And it's one even I didn't know about!
These portraits of me (by Donald Robertson) hang in my office like a vision board. But, I learned, the truth of what I want is woven through with invisible ink.

hey!

For the last three years, together, we have picked through my dirty laundry.

Did you see it all?

Believe it or not….No.

But I think you will agree that you’ve seen puh-lenty.

In fact, maybe it was more period-stained undies than you wanted (or needed) to see.

I am reminded of a line from Forrest Gump:

“My momma always said, you got to put the past behind you before you can move on. And I think that’s what my run was about. I had run for 3 years, 2 months, 14 days and 16 hours. I’m pretty tired now. I think I’ll go home. And just like that my running days was over.”

That’s what this column was about. Putting the past behind me. 3 years, 3 months and 21 days. All of my stories shared privately in deep dialogue with my closest friends on the phone and over long walks. And almost all of it shared with you, dear reader.

You may wonder why I opted to share it with you. It was not my catharsis. I have always been well supported by my friends and therapist of 23 years.

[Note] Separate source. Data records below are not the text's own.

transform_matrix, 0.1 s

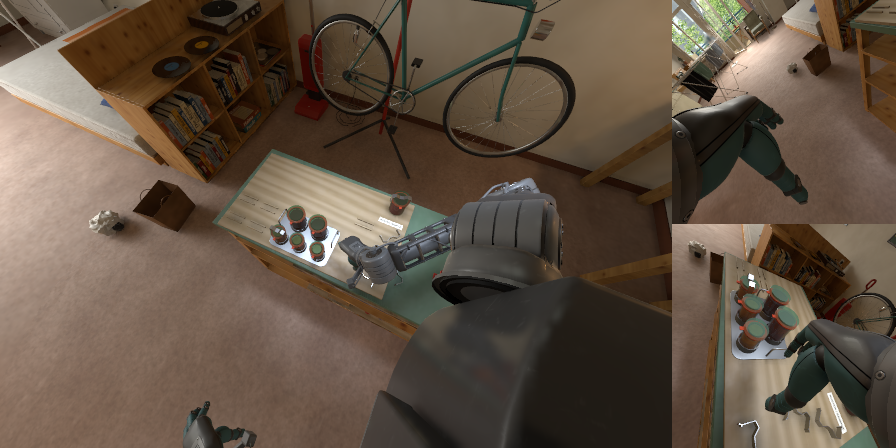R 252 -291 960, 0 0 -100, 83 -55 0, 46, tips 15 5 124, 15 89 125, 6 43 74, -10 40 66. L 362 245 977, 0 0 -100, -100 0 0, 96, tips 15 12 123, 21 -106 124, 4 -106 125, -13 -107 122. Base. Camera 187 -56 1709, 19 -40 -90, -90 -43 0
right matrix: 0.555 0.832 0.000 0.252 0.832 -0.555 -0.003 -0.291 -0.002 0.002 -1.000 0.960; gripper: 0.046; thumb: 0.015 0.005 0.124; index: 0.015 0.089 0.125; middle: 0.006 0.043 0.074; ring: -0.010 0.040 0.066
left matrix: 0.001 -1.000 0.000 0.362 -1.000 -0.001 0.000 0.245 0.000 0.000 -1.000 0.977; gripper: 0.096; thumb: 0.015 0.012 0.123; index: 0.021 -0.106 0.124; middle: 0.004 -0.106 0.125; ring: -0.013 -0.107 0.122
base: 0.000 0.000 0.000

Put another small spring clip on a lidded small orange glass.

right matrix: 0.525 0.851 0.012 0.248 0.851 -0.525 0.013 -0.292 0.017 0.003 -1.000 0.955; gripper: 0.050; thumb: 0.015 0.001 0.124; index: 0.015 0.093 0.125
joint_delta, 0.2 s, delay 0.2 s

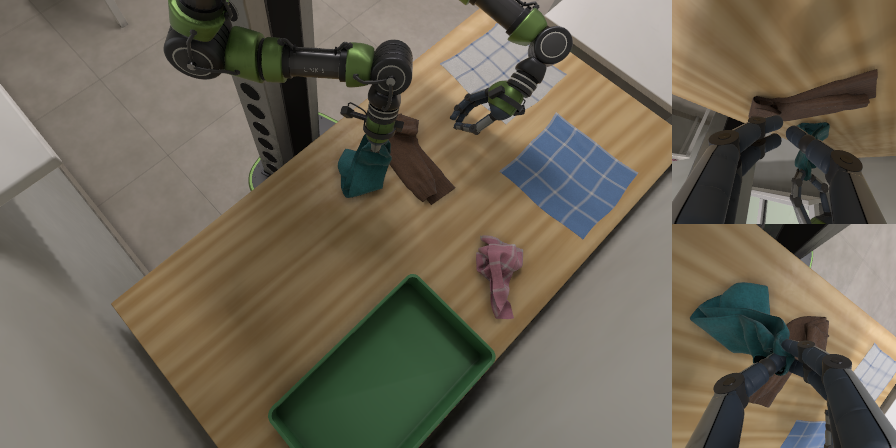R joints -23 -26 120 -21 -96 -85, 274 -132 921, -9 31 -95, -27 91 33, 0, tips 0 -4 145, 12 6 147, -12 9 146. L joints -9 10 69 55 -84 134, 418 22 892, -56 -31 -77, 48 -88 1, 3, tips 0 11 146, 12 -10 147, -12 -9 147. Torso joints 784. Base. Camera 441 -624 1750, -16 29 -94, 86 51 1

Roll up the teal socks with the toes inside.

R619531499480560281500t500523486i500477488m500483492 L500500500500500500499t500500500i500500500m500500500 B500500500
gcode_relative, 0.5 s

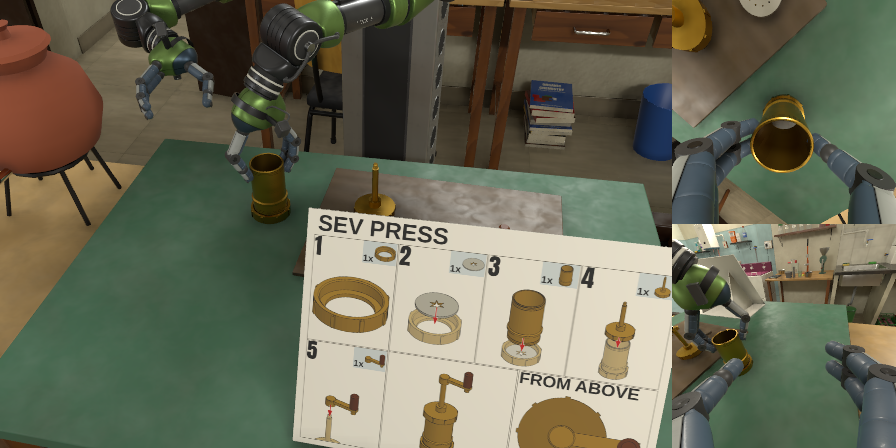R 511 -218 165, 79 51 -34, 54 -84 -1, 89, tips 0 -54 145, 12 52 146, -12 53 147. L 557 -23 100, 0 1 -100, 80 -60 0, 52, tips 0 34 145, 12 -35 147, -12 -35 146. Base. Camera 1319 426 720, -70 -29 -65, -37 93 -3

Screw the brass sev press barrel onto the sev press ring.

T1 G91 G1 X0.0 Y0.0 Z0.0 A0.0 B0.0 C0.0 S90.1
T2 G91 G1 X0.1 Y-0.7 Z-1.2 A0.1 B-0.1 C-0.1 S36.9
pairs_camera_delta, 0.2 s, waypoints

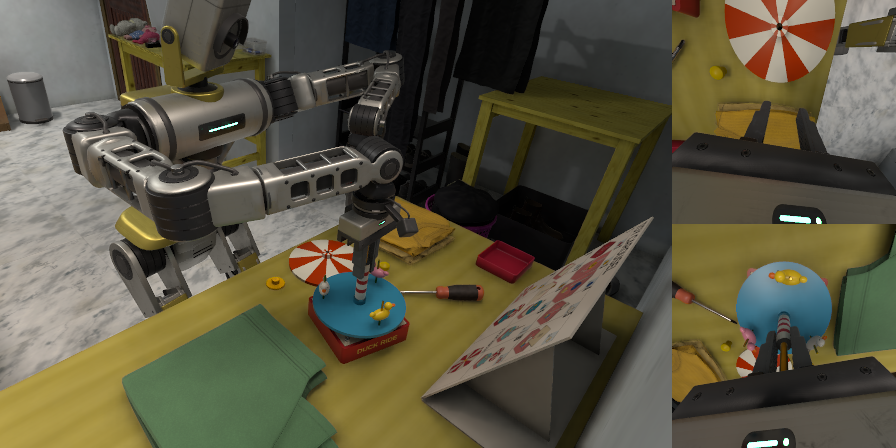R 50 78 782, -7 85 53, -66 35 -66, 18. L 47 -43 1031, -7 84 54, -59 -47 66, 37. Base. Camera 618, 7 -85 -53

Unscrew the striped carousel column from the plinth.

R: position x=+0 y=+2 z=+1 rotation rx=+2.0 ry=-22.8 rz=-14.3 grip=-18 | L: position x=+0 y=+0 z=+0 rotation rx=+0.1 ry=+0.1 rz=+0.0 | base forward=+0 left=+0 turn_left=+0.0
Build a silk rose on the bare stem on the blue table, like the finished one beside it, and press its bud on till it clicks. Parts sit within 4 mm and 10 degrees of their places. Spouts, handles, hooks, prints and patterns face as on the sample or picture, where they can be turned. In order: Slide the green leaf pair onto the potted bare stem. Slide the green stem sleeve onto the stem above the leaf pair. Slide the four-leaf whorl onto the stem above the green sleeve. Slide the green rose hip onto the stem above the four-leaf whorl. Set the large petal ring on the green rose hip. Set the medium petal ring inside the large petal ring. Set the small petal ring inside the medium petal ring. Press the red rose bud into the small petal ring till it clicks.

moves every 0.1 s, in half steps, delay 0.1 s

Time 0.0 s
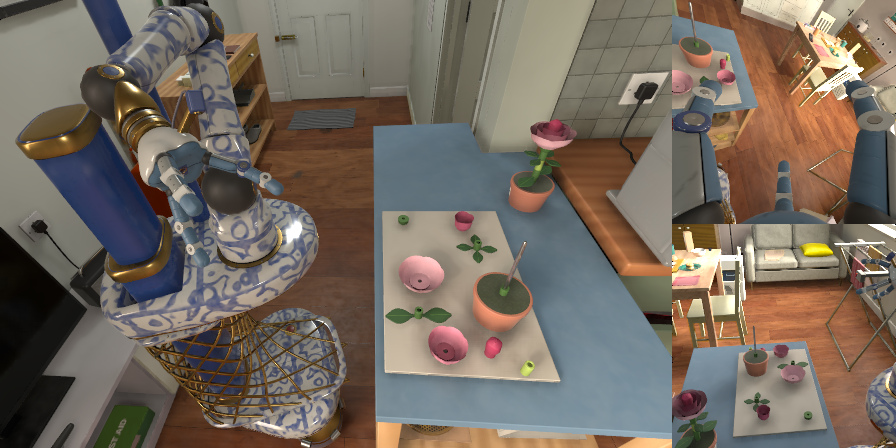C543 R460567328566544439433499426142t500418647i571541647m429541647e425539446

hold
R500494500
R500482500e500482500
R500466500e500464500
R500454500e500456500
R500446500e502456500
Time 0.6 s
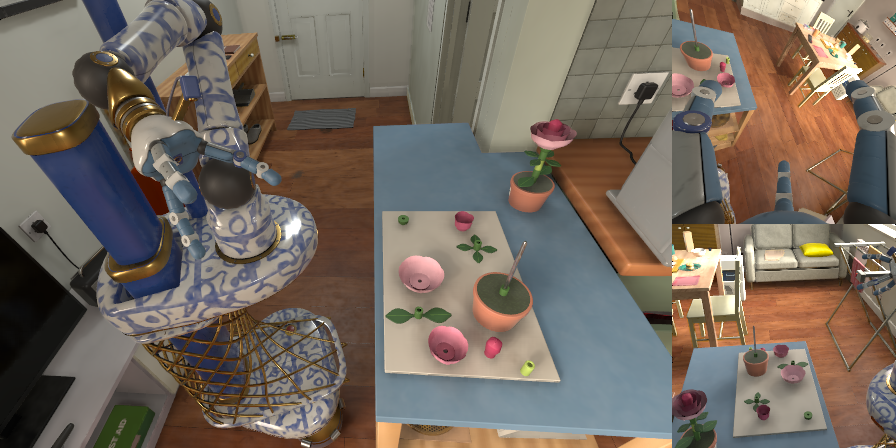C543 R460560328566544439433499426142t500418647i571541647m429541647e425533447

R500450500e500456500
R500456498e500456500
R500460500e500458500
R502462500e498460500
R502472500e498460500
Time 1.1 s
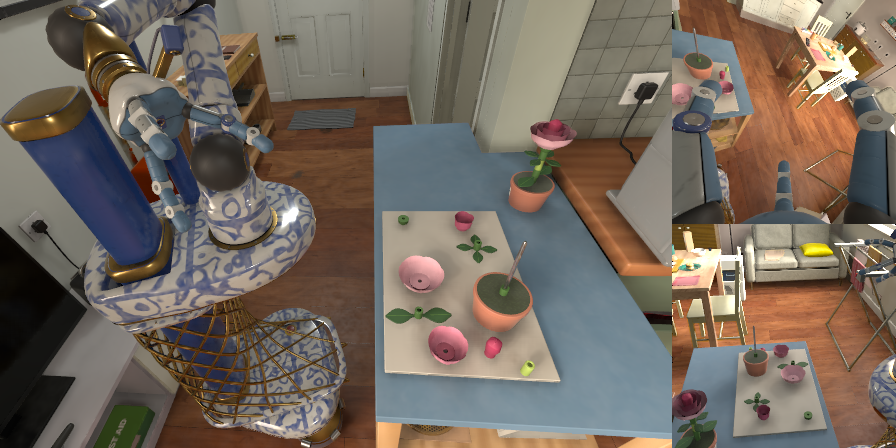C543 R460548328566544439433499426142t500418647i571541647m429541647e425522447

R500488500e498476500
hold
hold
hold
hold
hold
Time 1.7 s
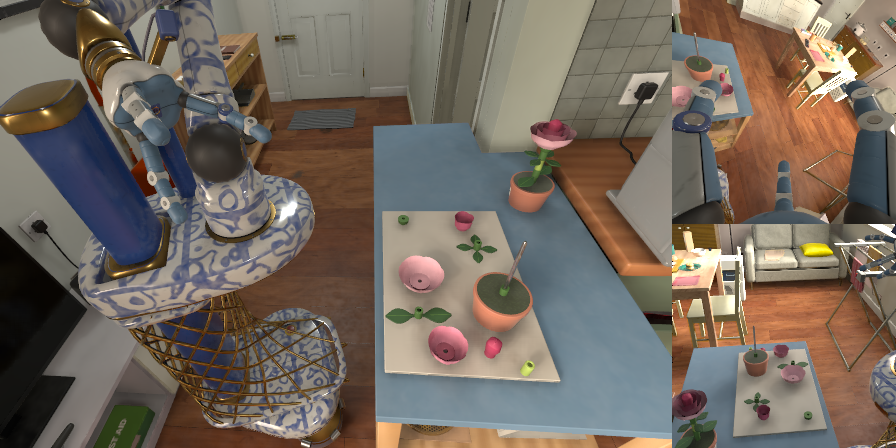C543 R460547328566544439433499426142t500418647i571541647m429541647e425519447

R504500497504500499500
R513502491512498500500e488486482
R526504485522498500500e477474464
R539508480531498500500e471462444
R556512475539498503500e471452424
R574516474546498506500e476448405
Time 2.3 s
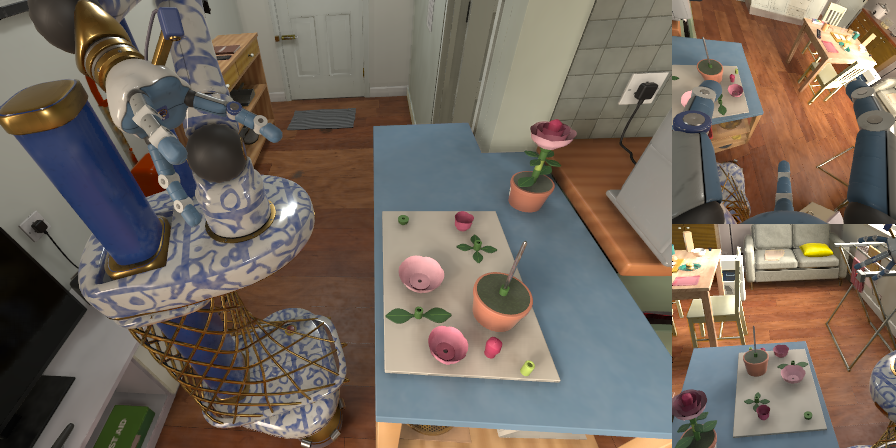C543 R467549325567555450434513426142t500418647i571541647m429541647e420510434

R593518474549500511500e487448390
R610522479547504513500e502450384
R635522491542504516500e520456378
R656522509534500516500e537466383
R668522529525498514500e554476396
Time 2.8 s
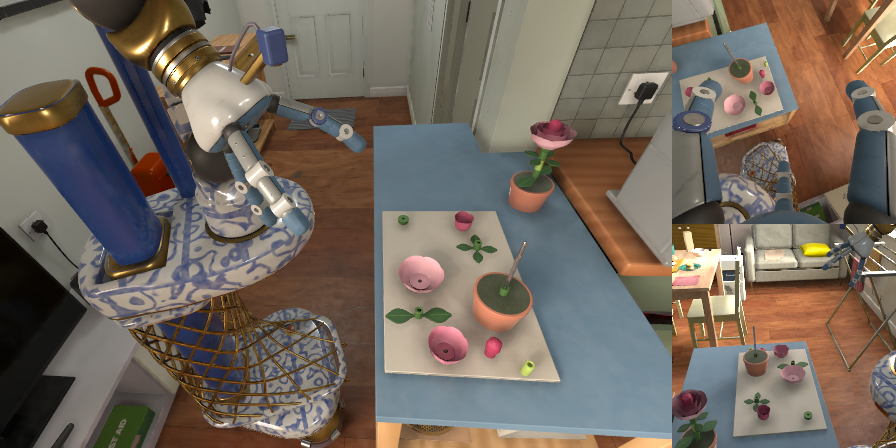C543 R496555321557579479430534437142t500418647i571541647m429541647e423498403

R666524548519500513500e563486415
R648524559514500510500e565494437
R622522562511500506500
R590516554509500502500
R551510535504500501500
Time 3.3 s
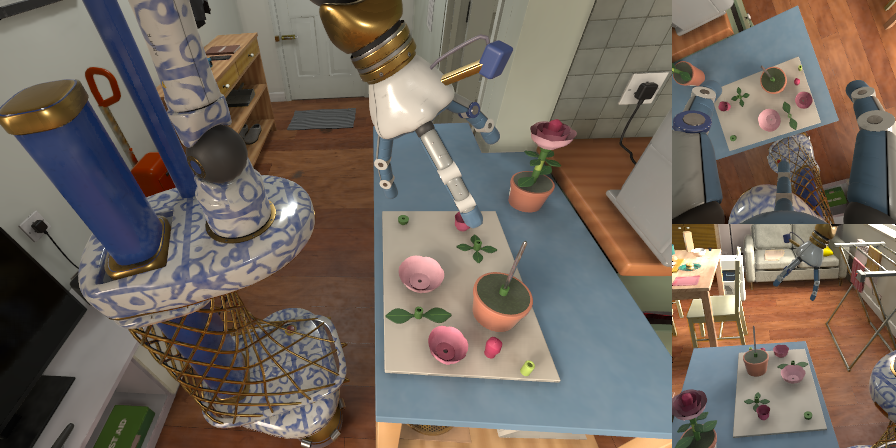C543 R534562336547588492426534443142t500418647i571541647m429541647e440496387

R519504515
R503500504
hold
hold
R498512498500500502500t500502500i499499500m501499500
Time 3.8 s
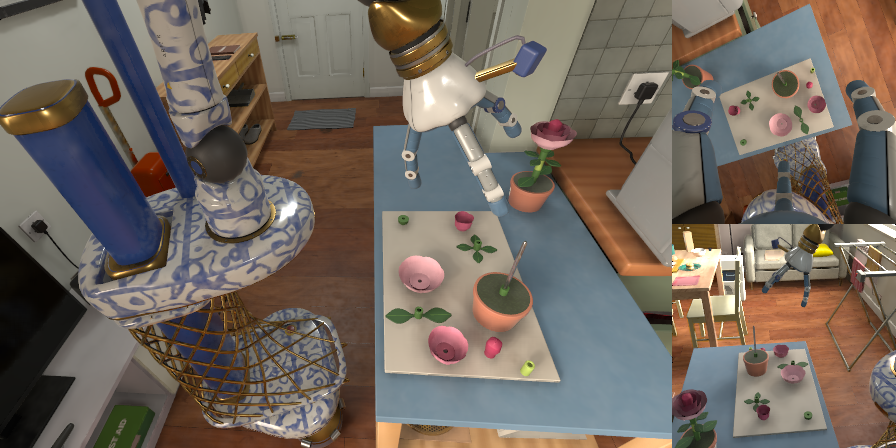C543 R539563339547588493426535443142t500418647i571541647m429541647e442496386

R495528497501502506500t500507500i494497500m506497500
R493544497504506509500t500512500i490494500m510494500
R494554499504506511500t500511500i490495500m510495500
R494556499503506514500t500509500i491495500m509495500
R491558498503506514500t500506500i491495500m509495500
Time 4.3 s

I shared it with you because I have loved you since you were a teenager and now as I have teens of my own, I wanted to model for you (and them…and their future children, my grandchildren) what I wish I had known when I was a teen and a younger-than-50 adult: Truth telling. Hard truth telling.

You do not have to be a good girl.

I told you about my abortions. I told you about the worst things I’ve done and some of the worst things done to me. I told you…and many, many people in my life who previously only knew me as this always friendly, shit-together upstanding member or even leader of their community. In other words, this project wasn’t just a letter that went out to former teen magazine readers that I’ve never met and would never meet. Anyone could read it. And did. Including people I have a more formal relationship with. This part was for me. I was sick of having an image that felt discordant to who I really am. No more costumes for me. No more perfect performances for people on the outside.  No more showing up to some event I’m dreading because “it’s the right thing to do.” No more overriding my comfort to assure someone else’s. It took three years to break the pattern of living to feed some external perception of me. Like many of you, as a child, I was programmed to perform for my parents. I’m not sure if we are naturally supposed to evolve to simply stop being led by external approval, but I suspect not. Look at the success of Instagram. But after this project, there are no more shoulds in my life. I am here for me.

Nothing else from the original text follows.